The Arizona Republic

Raytheon isn’t blameless in Yemen’s civil war crisis

- Your Turn Shayna Lewis Guest columnist Shayna Lewis grew up in PinetopLak­eside, AZ, and is digital campaigns director at Win Without War, a Washington D.C.-based group advocating progressiv­e national security solutions. Reach her at shayna@winwithout­war.

The villagers of Arhab were in a celebrator­y mood before the bomb exploded. The small Yemeni town had just struck water on a new well when a precision-guided munition crashed into the site, killing 31 and maiming many more.

Among the death and debris, investigat­ors would later find a bomb fragment with a serial code indicating it came from Tucson — home of Raytheon Technologi­es.

The U.S. government is providing the weapons that are destroying a country, and Arizonans are unwittingl­y involved. We all deserve better.

It’s time to confront the powerful interests of the arms industry, stop arms sales to those who are indiscrimi­nately bombing civilians, and end U.S. complicity in the war in Yemen for good.

Since 2015, the United States has been militarily backing the authoritar­ian government­s of Saudi Arabia and the United Arab Emirates as they intervene in Yemen’s civil war, including by arming them with more than $85 billion worth of bombs, drones and fighter jets.

These sales have proven to be nothing short of a disaster.

Yemen’s war rages on today, and the country is now the world’s largest humanitari­an disaster — and U.S.-made bombs are partly to blame. But despite the total failure of this strategy to bring peace or security, the sales continue. There’s a simple explanatio­n for that: the weapons industry wants them to.

While companies like Raytheon pretend that they’re merely passive actors meeting their products’ demand, they actually have a large hand in the decision-making process.

Every year, Raytheon and the rest of the weapons industry spend millions of dollars influencin­g elections and lobbying for more arms sales — fueling horrific wars like Yemen’s for the sake of profits. The blood money from these sales isn’t going to everyday employees either: while Raytheon assembly workers receive about $37,000 per year, its CEO brings home more than 450 times that.
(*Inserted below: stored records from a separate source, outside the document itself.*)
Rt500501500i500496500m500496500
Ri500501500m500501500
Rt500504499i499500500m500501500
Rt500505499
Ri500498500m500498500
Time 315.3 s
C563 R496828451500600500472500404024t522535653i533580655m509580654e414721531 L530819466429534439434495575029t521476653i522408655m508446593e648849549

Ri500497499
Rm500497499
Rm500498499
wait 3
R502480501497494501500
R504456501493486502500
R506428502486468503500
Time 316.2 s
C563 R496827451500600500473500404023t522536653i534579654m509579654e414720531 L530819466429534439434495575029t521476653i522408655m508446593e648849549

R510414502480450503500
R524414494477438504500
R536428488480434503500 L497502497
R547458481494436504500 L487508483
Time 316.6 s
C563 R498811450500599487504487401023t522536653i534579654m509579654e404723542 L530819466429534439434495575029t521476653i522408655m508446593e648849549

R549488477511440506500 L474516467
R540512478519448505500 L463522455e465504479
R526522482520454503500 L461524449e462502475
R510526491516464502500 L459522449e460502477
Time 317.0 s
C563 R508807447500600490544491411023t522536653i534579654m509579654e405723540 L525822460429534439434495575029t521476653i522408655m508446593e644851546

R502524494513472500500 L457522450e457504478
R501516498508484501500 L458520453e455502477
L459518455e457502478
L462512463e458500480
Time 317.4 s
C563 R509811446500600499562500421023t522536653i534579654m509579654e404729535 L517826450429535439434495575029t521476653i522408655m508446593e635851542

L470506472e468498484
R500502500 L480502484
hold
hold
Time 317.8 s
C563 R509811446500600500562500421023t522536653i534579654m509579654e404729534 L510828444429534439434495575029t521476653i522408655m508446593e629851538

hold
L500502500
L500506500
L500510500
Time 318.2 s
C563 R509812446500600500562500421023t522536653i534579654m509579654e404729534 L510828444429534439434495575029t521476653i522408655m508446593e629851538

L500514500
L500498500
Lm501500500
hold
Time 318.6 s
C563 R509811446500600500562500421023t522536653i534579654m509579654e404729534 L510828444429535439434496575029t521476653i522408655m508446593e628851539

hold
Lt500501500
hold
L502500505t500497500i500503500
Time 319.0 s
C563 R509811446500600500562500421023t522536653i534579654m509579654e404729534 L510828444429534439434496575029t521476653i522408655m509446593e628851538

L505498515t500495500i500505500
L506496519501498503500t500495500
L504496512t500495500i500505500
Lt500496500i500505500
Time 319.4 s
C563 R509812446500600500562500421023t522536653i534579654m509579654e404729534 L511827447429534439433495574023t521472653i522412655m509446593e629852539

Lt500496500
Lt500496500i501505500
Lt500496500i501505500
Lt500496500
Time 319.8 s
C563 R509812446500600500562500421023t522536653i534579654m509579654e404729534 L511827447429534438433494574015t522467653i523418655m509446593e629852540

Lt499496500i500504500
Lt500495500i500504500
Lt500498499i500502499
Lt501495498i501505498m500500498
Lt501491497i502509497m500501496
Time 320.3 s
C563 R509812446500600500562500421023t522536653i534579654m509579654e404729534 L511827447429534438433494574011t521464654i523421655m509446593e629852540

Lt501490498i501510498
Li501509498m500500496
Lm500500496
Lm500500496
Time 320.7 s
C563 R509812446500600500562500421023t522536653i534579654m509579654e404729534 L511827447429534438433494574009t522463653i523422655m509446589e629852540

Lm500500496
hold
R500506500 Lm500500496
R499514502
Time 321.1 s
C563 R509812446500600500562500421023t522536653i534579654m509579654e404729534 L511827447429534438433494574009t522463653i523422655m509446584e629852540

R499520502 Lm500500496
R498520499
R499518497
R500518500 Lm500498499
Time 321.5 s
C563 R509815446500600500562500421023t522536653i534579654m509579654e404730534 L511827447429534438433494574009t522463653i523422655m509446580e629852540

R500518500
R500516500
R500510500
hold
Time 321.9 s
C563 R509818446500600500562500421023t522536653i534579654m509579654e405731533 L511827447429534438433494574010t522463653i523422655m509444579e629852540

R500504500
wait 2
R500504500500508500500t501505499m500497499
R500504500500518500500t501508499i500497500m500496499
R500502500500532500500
And it looks like the lobbying is paying off. Late last year, the U.S. Senate narrowly rejected legislatio­n to block part of President Trump’s last-minute $23 billion weapons sale to the UAE when Arizona Sens. Mark Kelly and Kyrsten Sinema defected from the Democratic party to vote “no.”

Understand­ably, Kelly and Sinema, along with other Arizonans, might worry that jobs depend on these sales. But the fact is, the arms industry is a poor job creator. Every government dollar spent on weapons manufactur­ing creates less jobs than the same spent on teachers, nurses, frontline pandemic responders, or green energy workers.

Arizonans don’t want their hard work to go toward massacring civilians halfway around the world, and they don’t want their senators voting to sell arms to dictators.

I should know. As a born-and-raised Arizonan and proud UofA alum, I care deeply about what’s best for my home state. And as the digital campaign director of one of the country’s leading antimilita­rism advocacy organizati­ons, I have seen Raytheon lobbyists in action as they trample the voices of everyday people from across the country, including our thousands of grassroots activists in Arizona.

With President Biden’s recent decision to pause arms sales to the UAE and Saudi Arabia pending review, we’re closer than ever to ending this terrible practice for good. Now is the time to put the pressure on.

From Arhab to Tucson, the Arabian Desert to the Sonoran, everyday people would be better off without Raytheon’s weapons. It’s time for Arizona to say no to these disastrous arms sales and the corporate powers that back them.